Trabzonlu futbolcular, Yunanistan’daki ilk maçta AEK’ya 3 gol attılar ya; turu garanti gördükleri için, rövanşta lütfen oynuyormuş gibiydi... Maça isteksiz, işlevsiz, gevşek başladılar. AEK, ilk skorun altından inatla kalkmak isteyen büyük bir coşku içinde değildi. Ama, “Bakarsın olur” diyerek yüklenmeyi de bir taraftan sürdürüyordu.

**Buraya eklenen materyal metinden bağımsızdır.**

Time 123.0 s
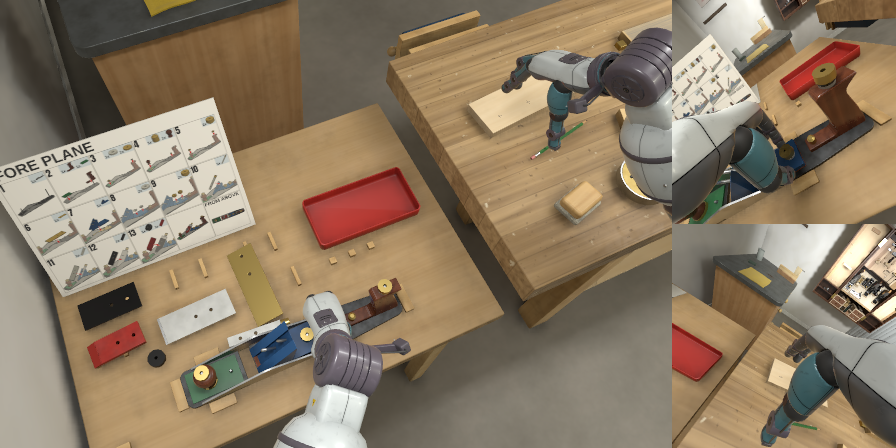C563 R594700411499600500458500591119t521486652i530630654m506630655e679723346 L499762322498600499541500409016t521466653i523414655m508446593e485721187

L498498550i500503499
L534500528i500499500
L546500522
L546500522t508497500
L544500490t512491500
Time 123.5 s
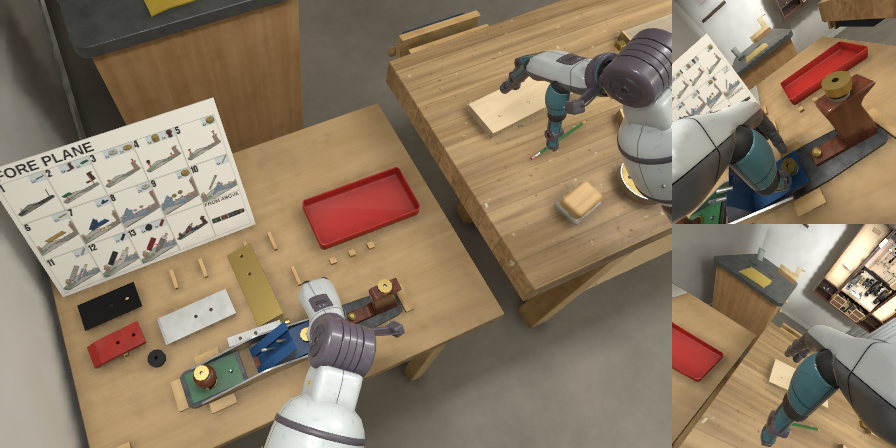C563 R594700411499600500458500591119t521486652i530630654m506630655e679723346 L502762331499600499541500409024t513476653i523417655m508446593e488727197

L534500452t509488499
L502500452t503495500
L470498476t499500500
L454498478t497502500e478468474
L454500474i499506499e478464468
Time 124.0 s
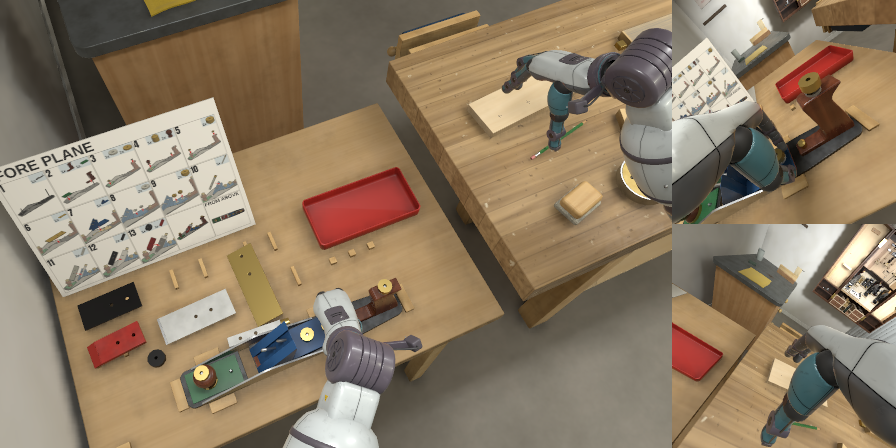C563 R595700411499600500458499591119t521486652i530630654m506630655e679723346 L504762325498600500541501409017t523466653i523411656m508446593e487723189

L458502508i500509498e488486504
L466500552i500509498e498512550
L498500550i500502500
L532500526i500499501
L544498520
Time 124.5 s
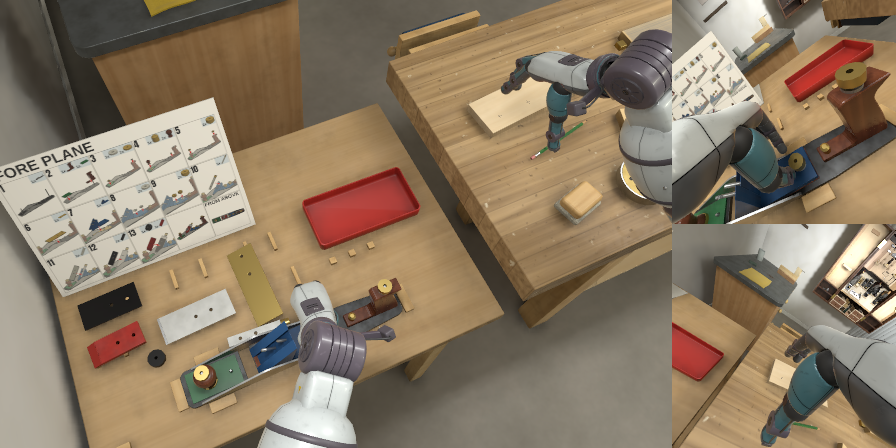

Trabzon, savunmasından top çıkarırken kaptırdığı topla ilk golü yerken; 5 dakika sonra penaltıyla iki fark geriye düştü. Gene akıllanmadı.
Çünkü bu kez telaş/korku/panik başlamıştı. Bu çırpınış arasında, üçüncü golü yemekten mucizevi şekilde sıyırdık. Rakibi hafife almanın, ilk maçın skoruna aşırı güvenmenin ve bu ikisinin toplamıyla oyun disiplininden tamamen kopmanın cezasını ödüyorduk.
***
Oysa Ünal Karaman, maç öncesinnde bu tehlikelere dikkat çekmiş, “Sahada kazanılmamış hiç bir zaferin, başka olasılıklarla kazanılamayacağını” ısrarla anlatıp duruyordu. Ama kendisi Sörloth’u dinlendirme adına, onu ilk onbire koymamıştı. F.Bahçe maçını düşünmek iyi ama, UEFA’da gruplara kalmayı düşünmek, daha öncelikli ve önemli değil miydi? İlk başta rövanşa sen önem vermemişsin... Futbolcular haydi haydi boşverir. Yapma hocam!
***
Taraftar ise, ilk maçın 3-1 olduğuna filan bakmadan, stadı full doldurmuştu. Seyirci işin ciddiyetini kavrıyor ve üzerine düşeni fazlasıyla yapıyordu ama, futbolcular kendi dalgasındaydı.
Feci bir ilk yarının ardından; şaşkınlığını üstünden atan bir Trabzon ortaya çıktı. Fazla bir şey yapamadı. Fakat aynı gramajda olmadığı AEK’ya, kendi gerçek sıkletini bir nebze hissettirdi. O bile yetti.
Kolayı zora sokup tur atlamayı bildi. Aferin demeyeceğim. Aklı başına gelsin!